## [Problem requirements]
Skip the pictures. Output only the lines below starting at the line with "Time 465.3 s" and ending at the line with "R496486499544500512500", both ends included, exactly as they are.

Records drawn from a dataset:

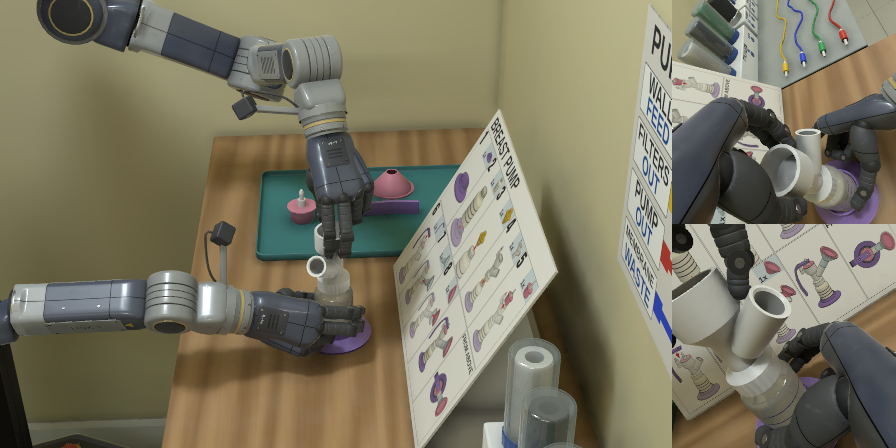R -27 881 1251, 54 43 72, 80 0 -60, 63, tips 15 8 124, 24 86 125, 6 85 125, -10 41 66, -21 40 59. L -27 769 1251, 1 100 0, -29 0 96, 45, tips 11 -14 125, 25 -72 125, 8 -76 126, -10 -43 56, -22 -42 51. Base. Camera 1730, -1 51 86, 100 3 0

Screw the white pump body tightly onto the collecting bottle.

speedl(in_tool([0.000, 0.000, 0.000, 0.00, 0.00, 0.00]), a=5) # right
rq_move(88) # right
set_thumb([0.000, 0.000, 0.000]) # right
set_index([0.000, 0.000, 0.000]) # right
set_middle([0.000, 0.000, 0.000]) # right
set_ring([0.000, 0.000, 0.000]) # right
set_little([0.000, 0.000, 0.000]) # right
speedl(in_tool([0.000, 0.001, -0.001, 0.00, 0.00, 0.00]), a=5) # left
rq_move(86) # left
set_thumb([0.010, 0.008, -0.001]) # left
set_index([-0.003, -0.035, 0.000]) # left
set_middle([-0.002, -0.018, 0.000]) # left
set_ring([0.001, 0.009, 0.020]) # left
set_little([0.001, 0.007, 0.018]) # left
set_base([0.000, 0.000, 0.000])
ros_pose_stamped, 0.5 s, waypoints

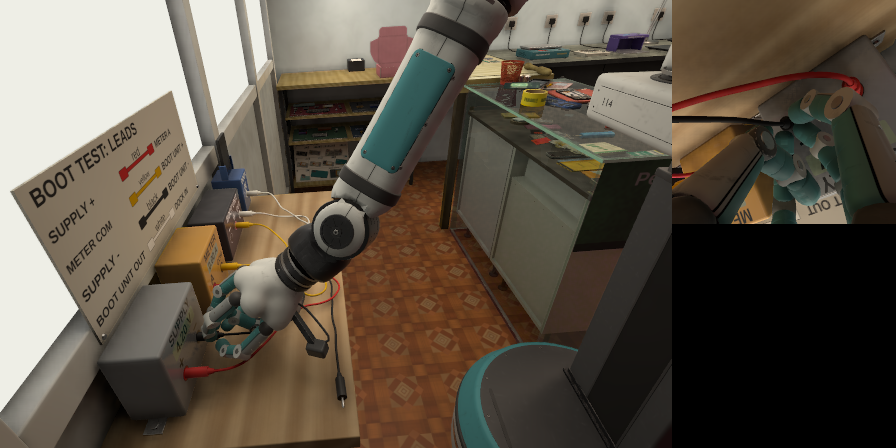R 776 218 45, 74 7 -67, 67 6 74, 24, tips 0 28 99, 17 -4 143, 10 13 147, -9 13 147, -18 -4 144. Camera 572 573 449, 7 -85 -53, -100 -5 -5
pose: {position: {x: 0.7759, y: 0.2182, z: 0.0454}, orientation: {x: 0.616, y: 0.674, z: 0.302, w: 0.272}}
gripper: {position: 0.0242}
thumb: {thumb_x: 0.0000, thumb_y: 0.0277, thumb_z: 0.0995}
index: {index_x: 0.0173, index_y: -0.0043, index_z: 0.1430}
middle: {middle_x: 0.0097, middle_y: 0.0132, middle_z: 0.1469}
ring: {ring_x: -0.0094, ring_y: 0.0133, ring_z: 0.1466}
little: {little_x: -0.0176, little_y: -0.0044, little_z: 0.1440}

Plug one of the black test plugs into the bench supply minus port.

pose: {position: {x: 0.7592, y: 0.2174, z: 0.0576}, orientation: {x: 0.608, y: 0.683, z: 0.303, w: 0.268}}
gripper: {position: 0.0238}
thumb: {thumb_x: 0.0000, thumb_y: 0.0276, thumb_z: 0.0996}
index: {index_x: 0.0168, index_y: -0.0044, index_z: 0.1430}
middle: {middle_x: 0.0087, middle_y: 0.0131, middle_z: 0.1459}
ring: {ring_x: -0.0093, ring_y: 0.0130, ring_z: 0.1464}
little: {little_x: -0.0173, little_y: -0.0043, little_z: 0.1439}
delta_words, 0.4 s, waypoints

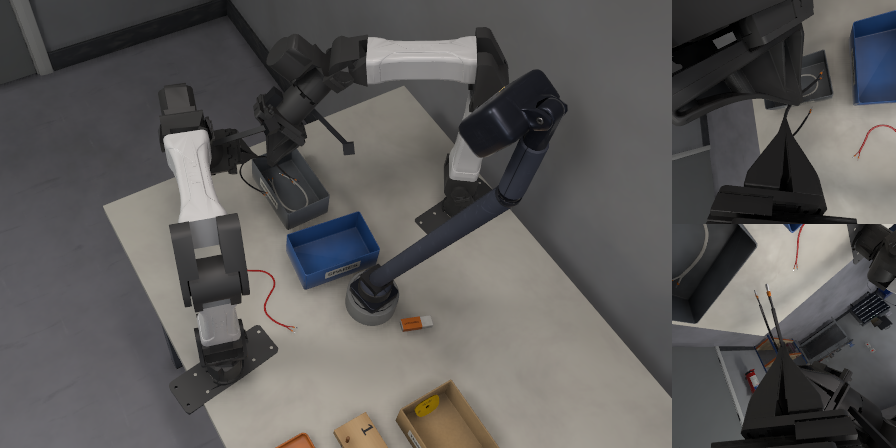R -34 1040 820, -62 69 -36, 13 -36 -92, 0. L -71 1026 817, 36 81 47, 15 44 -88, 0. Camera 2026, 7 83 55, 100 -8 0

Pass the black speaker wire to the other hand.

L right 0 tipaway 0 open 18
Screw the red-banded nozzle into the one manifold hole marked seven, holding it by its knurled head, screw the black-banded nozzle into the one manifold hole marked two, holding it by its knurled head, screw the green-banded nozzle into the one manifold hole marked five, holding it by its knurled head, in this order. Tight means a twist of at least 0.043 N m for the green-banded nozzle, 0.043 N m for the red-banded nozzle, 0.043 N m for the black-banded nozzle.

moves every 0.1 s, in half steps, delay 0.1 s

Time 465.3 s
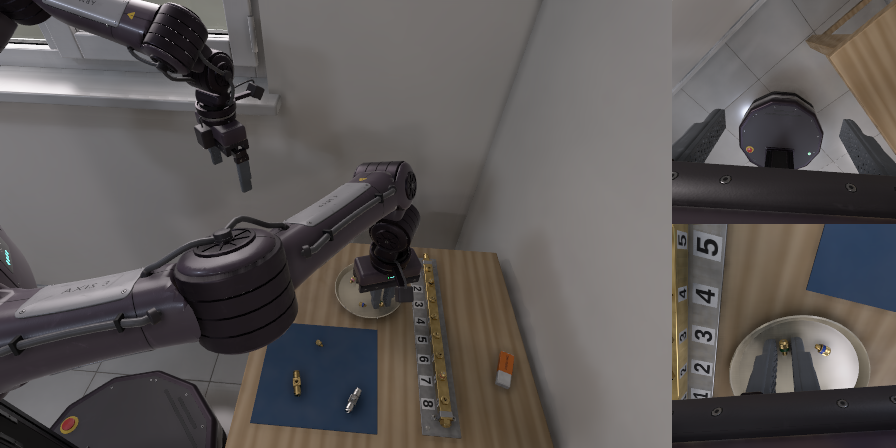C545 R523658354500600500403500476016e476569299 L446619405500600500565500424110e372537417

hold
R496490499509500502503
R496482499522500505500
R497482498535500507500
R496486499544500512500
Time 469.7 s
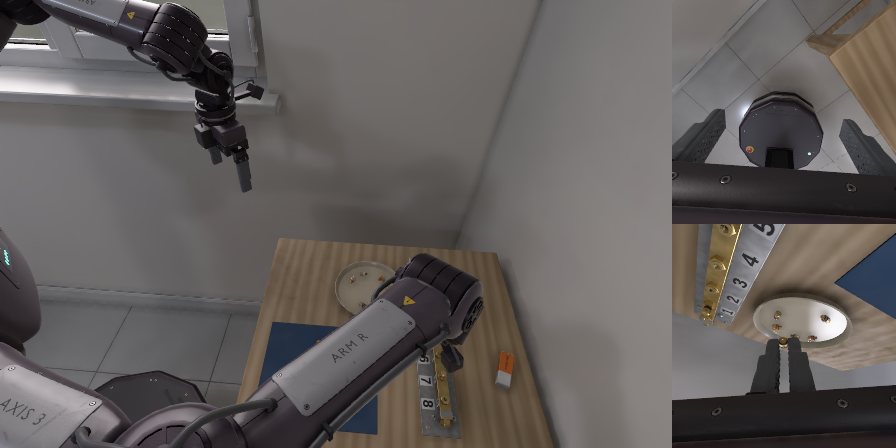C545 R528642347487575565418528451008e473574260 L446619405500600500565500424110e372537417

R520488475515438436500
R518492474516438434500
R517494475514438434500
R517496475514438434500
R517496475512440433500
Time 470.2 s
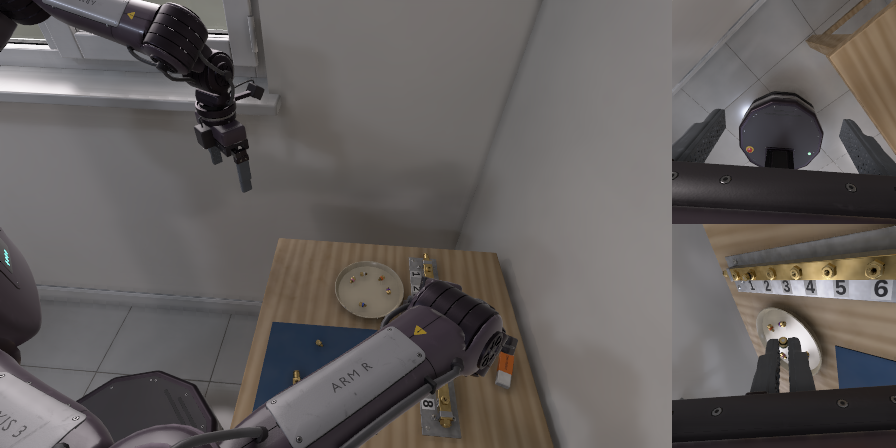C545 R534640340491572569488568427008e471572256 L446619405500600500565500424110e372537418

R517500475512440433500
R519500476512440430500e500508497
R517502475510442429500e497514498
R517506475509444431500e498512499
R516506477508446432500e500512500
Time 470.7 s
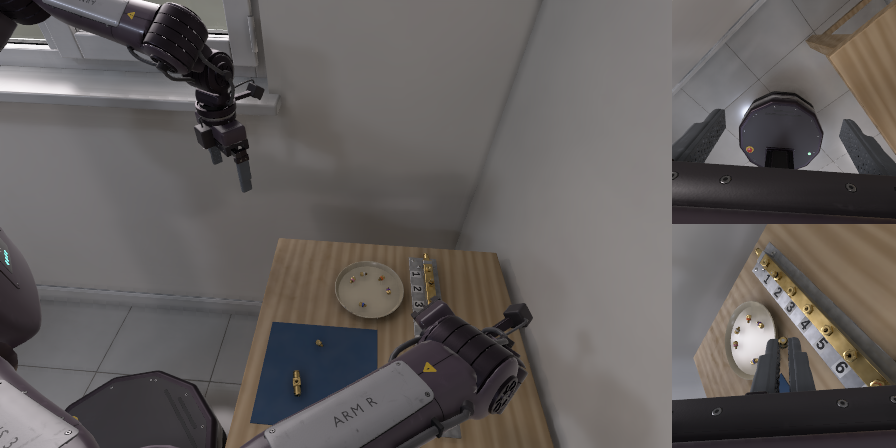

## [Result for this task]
Time 465.3 s
C545 R523658354500600500403500476016e476569299 L446619405500600500565500424110e372537417

hold
R496490499509500502503
R496482499522500505500
R497482498535500507500
R496486499544500512500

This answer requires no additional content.